Slug & Murs | Felt 3: A Tribute to Rosie Perez

THIS WEEK IN HIP HOP
felt3_coverWow, so I guess I missed the part where writers, critics, hipsters, and hip-hop heads stopped giving a shit about either Atmosphere, Murs, or Aesop Rock. I found this out as I was in the process of reviewing Felt 3: A Tribute to Rosie Perez. The album is the latest in a series of collaborations between Slug of Atmosphere and Murs in which they choose one producer for the whole album (this time around, it’s Aesop Rock) and loosely dedicate it to a bodacious cult favorite celebrity woman (the first two were tributes to Christina Ricci and Lisa Bonet). It really screams “Gimmick!” But you’d think with all this gimmickry on its side, the project would make some blip on the critical and collective radar and I’d be able to steal ideas from a bunch of other reviews of the project to write my own review, like I usually do. But no, all these critics and writers had to be selfish and leave me to form an original opinion. Those bastards!

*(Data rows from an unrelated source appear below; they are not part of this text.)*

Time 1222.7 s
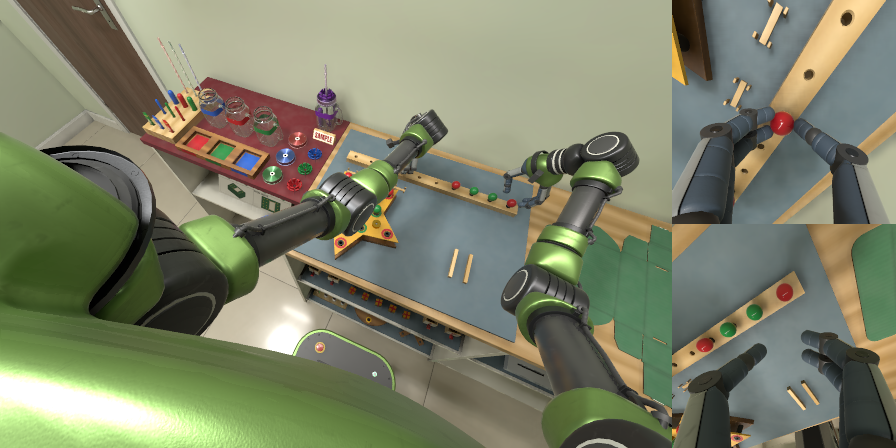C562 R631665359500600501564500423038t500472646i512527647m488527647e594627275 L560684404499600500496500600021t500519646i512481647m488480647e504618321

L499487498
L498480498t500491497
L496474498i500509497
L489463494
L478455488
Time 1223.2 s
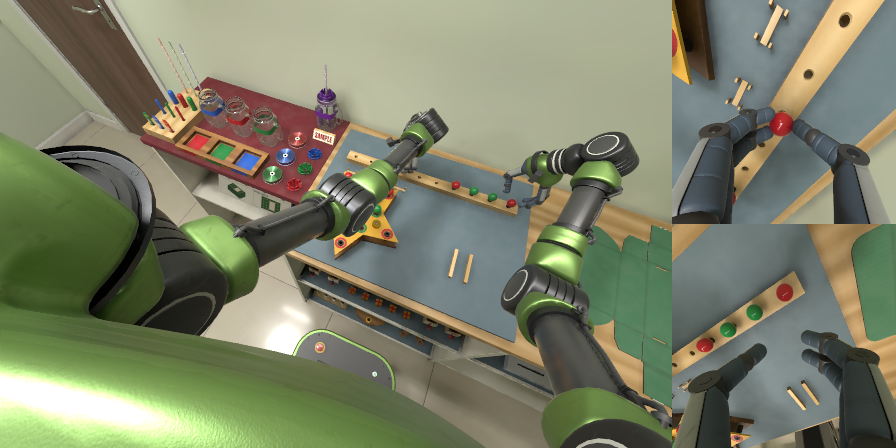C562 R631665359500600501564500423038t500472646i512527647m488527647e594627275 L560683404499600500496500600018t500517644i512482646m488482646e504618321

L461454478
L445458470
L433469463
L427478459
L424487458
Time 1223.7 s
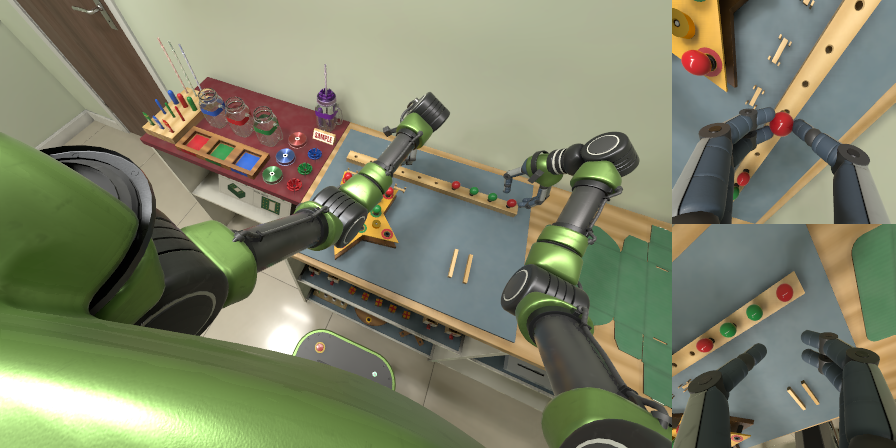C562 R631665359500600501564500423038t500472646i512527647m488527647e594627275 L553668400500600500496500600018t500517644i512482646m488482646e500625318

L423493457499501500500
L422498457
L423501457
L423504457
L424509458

All three artists must be painfully aware of these shifting attitudes towards their music. But as it turns out, Felt 3 isn’t a last-ditch attempt by these three former critical darlings to regain the love and adoration that is now gone. Instead, the album is a series of “Fuck You’s” to haters of all varieties. On “Felt Chewed Up,” both emcees address their fading hipster love. Murs scoffs as he “watch[es] the hipsters hop to the next thing, fad to fad so depressing.” Slug advises them to take their “prosthetic tits” and “fake politics” away and “get off his dick.”

Writers and critics don’t fare any better. Slug and Murs have seen their stock amongst critics go the way of the recession now that honest, everyman rap is no longer the “next” thing. On “Whaleface,” Slug speaks plainly about these critics: “Spoken like you know truth, stop pretending/ check up on yourself, tell me who you’re condescending?” Later, on “We Have You Surrounded,” Slug even namedrops Pitchfork as part of a farmyard metaphor, implying that Pitchfork is merely a tool to keep artists (horses, in the metaphor) from roaming freely.